Valuable Tips for visiting Mustang
- Usually, entry to Mustang is done from Kagbeni. That is why Kagbeni is also called the main gate to Upper Mustang. Kagbeni used to be a check post for traders in Nepal. There is a checkpoint at Kagbeni that controls groups departing for Muktinath and Mustang. Trekkers are required to show their permits here for further entry.
- Special permits are needed to visit Mustang.
- The Department of Immigration, located in Kathmandu, permits foreigners who intend to trek in Mustang. Permits, however, are issued only to groups. Individual trekkers aren’t issued permits.
- For the first ten days, USD 500 per person is charged for the permits. After 10 days, USD 50 per day per person is charged.
- To get a trekking permit, an application form with other relevant documents should be submitted to the Department of Immigration through any registered trekking agency of Nepal.

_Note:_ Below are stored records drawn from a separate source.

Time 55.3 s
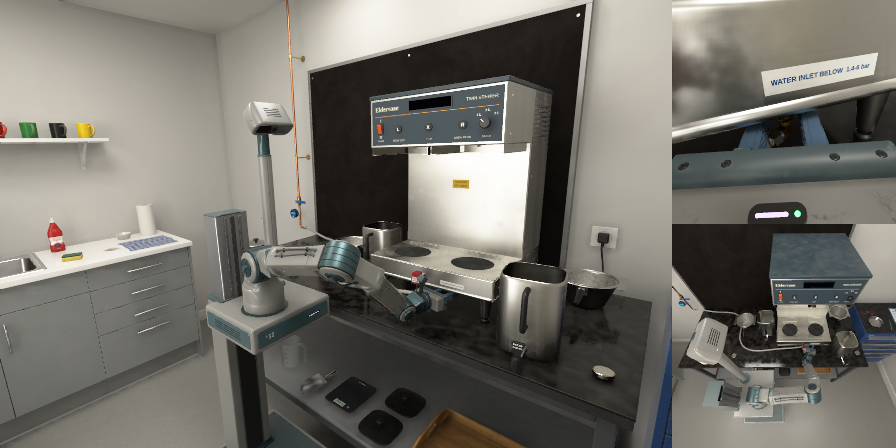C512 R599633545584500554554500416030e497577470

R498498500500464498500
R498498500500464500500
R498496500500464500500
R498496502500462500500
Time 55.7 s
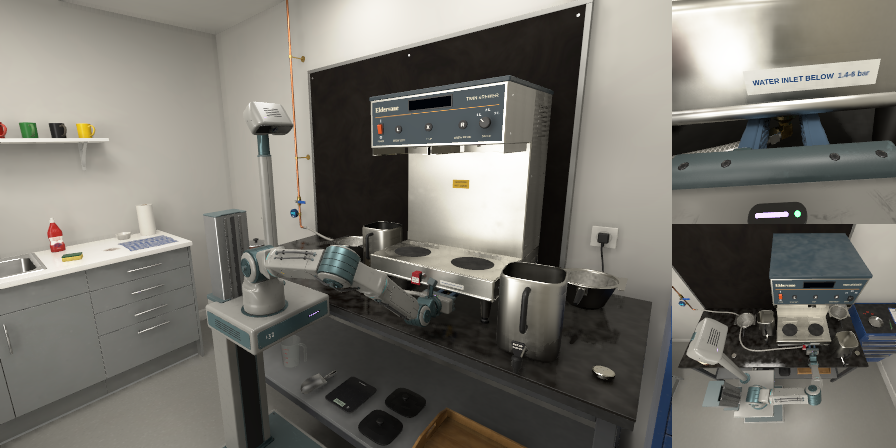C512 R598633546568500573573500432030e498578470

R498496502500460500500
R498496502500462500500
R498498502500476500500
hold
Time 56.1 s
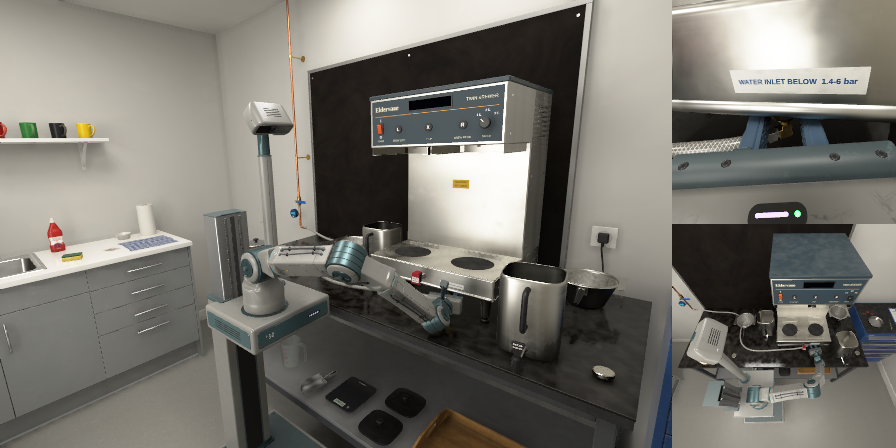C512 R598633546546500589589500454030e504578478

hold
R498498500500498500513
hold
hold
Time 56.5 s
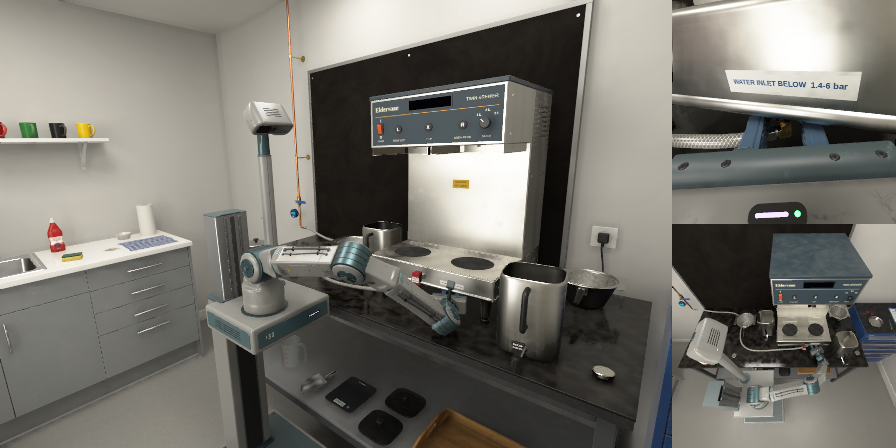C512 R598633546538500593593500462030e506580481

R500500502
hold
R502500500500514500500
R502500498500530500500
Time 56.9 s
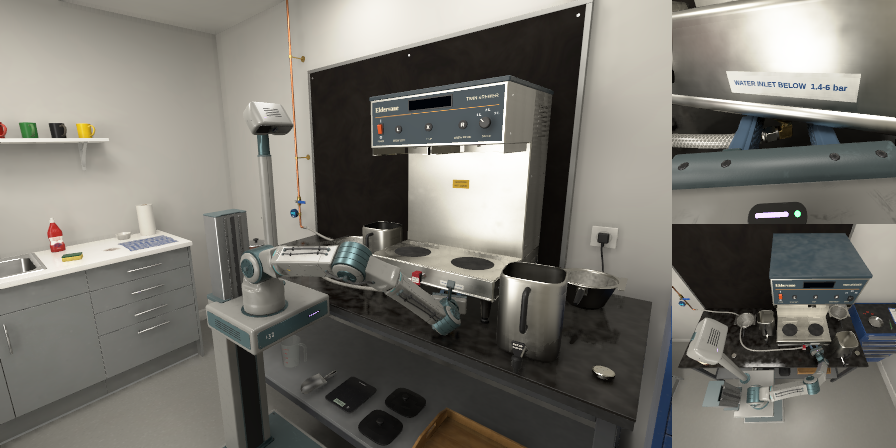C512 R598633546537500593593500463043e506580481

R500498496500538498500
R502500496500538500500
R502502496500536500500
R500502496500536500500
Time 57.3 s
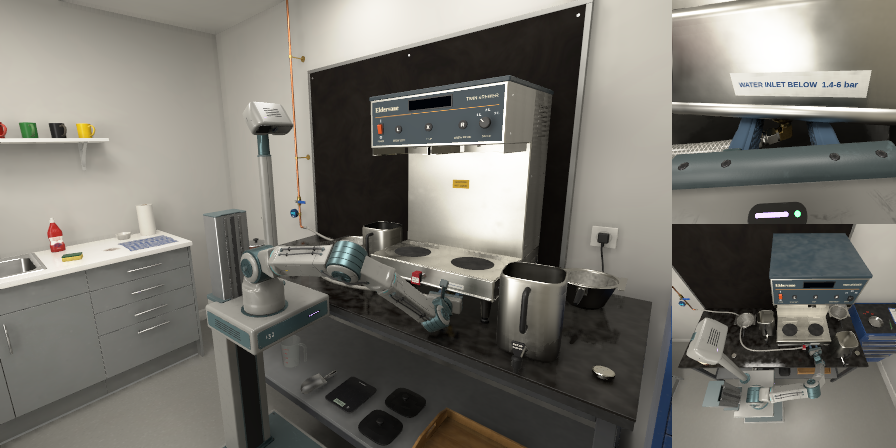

- The Annapurna Conservation Entry Permit Fee amounts to NRP 2000 or equivalent USD.
- Trekking permits do not extend past Visa Expiry Dates.
- Trekking permits aren’t available in Jomsom.
- Trekkers and visitors are subjected to pay individual monastery entry permits in Upper Mustang.
With the reasons above and highlights of the Mustang region, trekking in Mustang has many more reasons to grant a visit. With views of mountain peaks on the trekking trails, traditional ethnic villages, and beautiful land terrain, trekking in Mustang is a perfect way to spend a summer vacation time in Nepal. Trekking in Mustang presents a vastly different trekking experience and should not be missed.